Embedding Models for the Vector Store
In C3 Generative AI, documents are parsed, chunked, and embedded into a vector store for additional retrieval steps. For information on multimodal parsing and chunking, see Multimodal Parsing.
Depending on your model architecture, training data, intended use cases, and embedding performance and quality, you may want to change the embedder in your application.
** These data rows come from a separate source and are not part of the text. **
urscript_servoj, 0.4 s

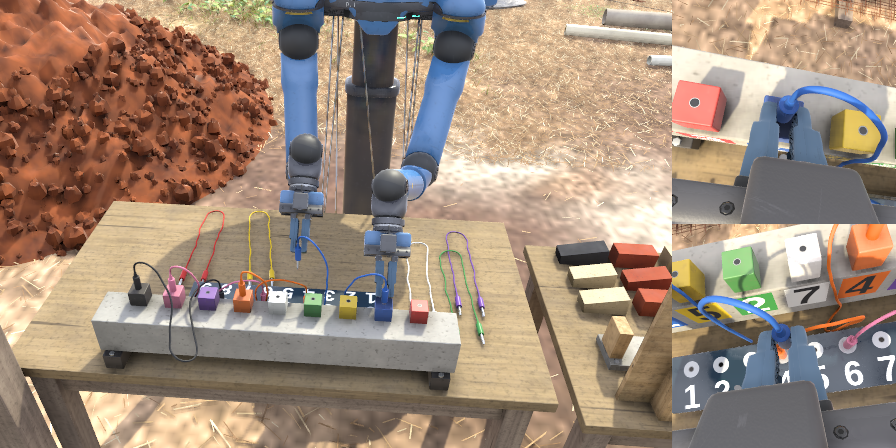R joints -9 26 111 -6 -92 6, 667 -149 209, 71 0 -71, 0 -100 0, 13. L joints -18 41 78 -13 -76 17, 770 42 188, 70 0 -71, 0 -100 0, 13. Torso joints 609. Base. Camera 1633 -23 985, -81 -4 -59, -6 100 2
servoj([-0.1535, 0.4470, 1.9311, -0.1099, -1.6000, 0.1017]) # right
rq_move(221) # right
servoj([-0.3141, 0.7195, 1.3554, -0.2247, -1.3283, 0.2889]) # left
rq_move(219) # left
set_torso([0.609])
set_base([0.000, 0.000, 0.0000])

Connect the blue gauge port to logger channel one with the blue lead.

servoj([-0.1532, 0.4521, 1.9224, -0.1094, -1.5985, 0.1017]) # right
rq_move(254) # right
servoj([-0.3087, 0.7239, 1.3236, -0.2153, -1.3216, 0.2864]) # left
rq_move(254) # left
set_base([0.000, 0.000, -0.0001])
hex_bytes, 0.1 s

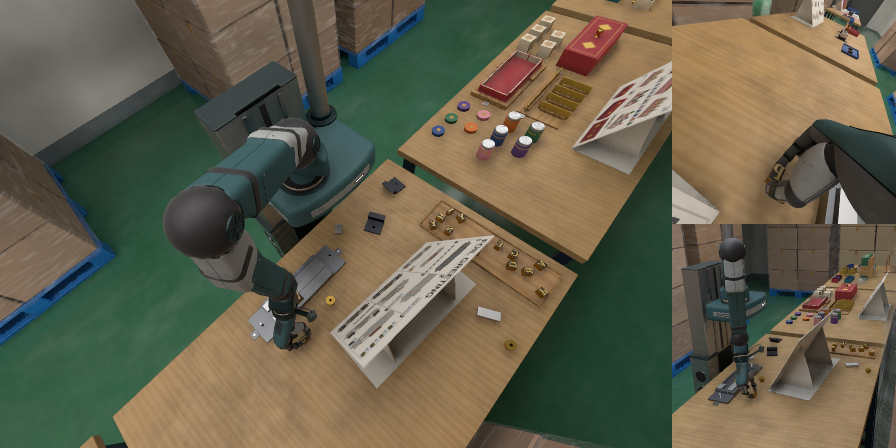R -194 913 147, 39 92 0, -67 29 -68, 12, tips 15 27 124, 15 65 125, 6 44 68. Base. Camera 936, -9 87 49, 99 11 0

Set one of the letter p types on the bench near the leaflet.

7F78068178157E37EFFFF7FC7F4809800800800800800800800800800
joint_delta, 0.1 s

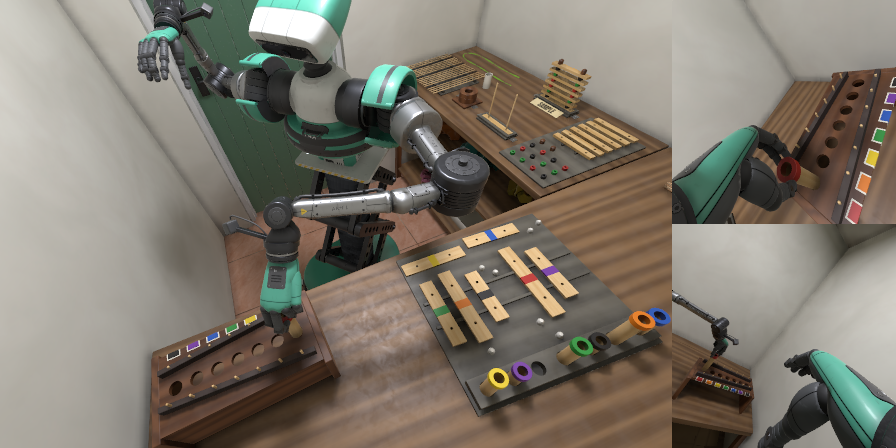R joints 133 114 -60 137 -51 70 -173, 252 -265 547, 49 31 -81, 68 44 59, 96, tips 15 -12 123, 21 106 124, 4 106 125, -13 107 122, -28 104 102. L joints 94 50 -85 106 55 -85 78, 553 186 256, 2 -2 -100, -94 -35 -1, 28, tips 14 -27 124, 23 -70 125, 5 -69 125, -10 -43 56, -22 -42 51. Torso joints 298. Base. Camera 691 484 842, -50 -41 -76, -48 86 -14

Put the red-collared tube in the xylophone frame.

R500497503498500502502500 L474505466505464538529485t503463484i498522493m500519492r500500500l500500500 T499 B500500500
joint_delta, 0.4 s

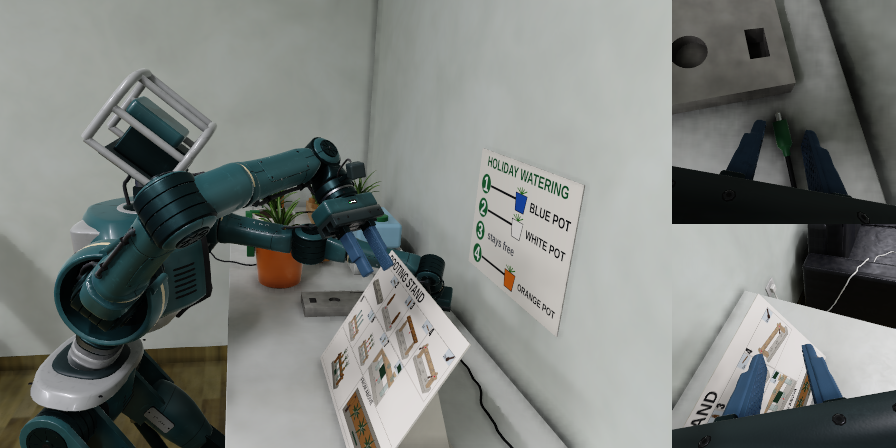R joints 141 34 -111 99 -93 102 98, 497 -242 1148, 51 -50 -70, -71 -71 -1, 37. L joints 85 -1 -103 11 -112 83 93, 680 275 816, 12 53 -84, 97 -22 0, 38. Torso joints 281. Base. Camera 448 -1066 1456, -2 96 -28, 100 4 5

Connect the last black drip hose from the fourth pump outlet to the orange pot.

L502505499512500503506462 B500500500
C3 Generative AI supports any embedder from Hugging Face including mixedbread-ai/mxbai-embed-large-v1 and any LLM-based embedder such as text-embedding-3-large from OpenAI. For the benefits and costs of each embedder, read through the respective documentation of each model's source.
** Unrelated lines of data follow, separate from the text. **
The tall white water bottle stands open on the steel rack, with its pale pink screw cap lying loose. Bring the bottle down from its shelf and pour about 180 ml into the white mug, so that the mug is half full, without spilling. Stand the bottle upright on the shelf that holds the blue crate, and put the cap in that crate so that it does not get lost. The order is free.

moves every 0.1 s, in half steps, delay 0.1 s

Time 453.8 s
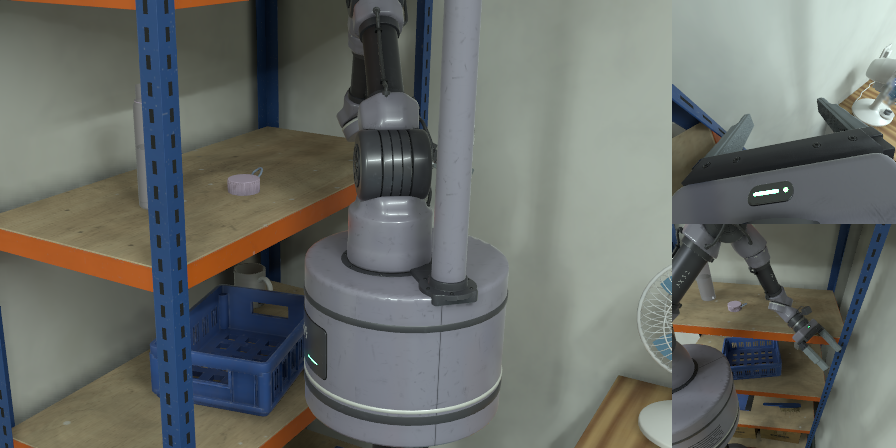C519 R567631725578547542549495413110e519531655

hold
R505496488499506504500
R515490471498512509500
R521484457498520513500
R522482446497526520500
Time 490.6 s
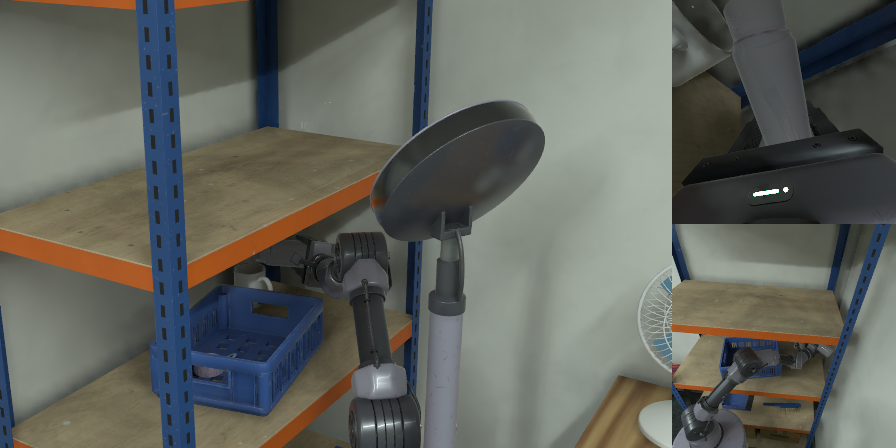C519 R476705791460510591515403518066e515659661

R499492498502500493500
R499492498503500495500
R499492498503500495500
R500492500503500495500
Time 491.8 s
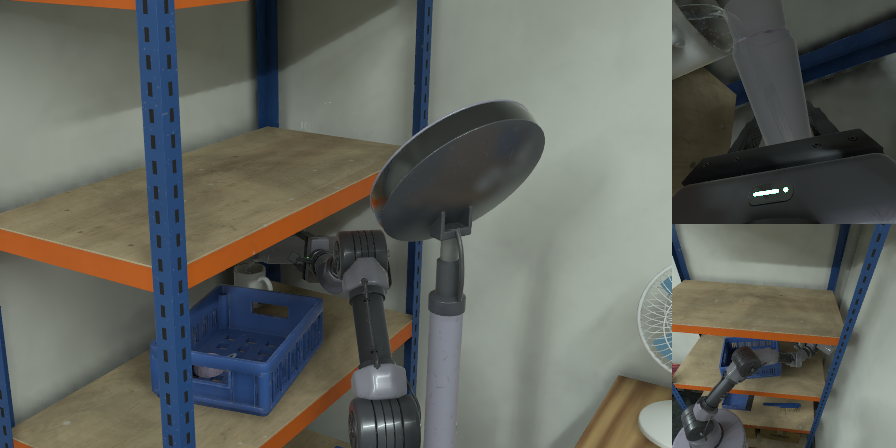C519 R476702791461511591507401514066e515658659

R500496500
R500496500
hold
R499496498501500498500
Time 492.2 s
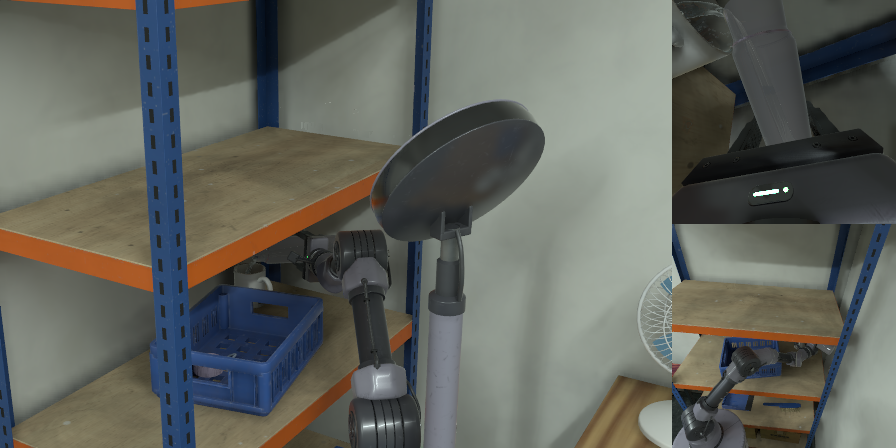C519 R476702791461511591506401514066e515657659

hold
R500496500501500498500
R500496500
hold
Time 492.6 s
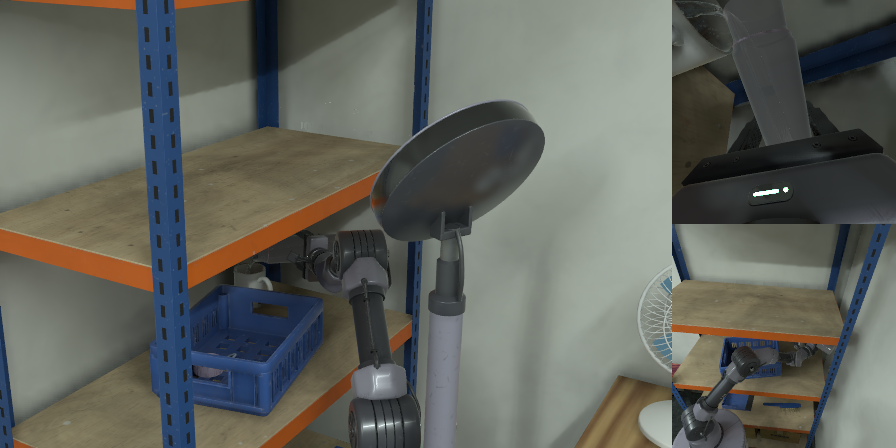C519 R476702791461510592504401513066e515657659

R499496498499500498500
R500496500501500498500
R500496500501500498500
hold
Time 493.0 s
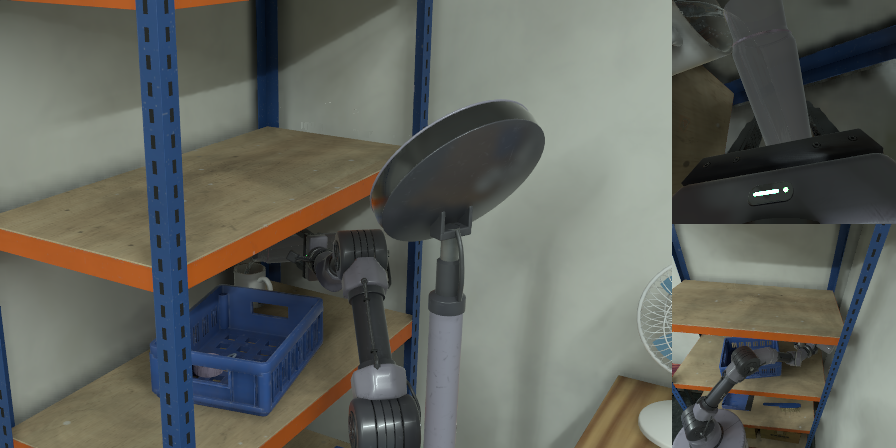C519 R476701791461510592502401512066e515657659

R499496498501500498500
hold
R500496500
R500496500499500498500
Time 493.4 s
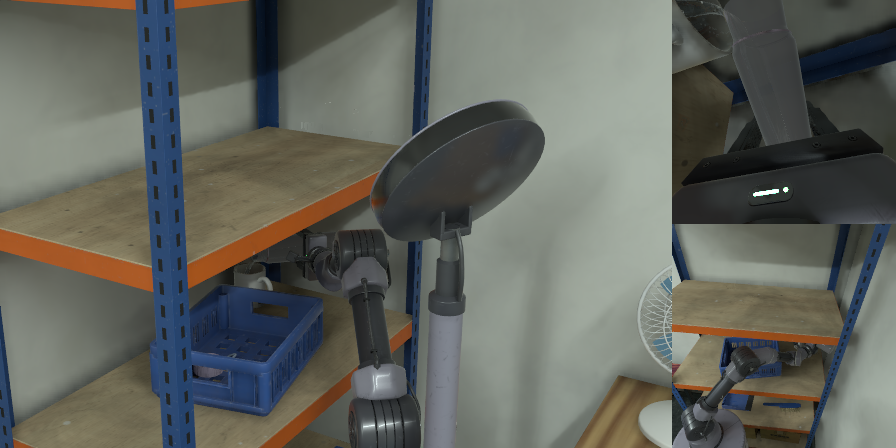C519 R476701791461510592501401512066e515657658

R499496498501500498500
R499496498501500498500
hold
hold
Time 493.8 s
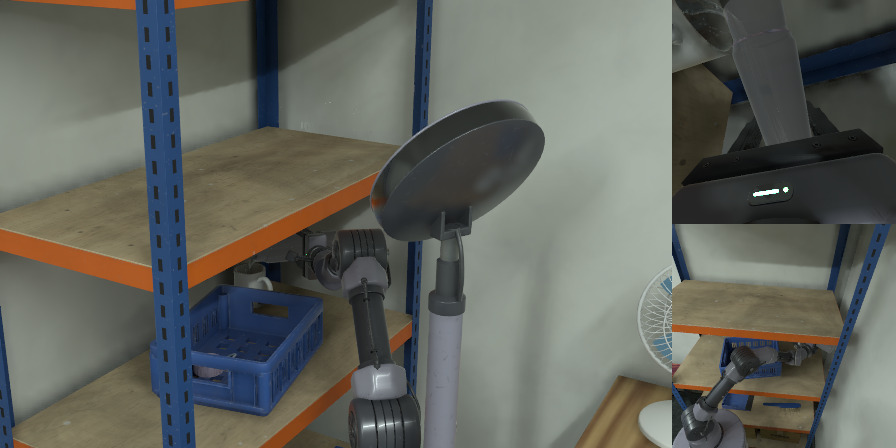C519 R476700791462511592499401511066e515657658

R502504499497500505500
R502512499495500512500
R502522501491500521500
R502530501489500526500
How to change the default embedder
The embedder is implemented in the Genai.Embedder Type which has a method called getEmbedder. This method takes a specification in Genai.Embedder.Spec
You should use the fields in the Embedder.Spec Type to customize your embedder.
By default, the built-in embedder is the e5 transformer model (intfloat/multilingual-e5-large-instruct). You can change this with the following steps:
HuggingFace Embedders
You can use the direct model names from HuggingFace or the predefined model enums in the application.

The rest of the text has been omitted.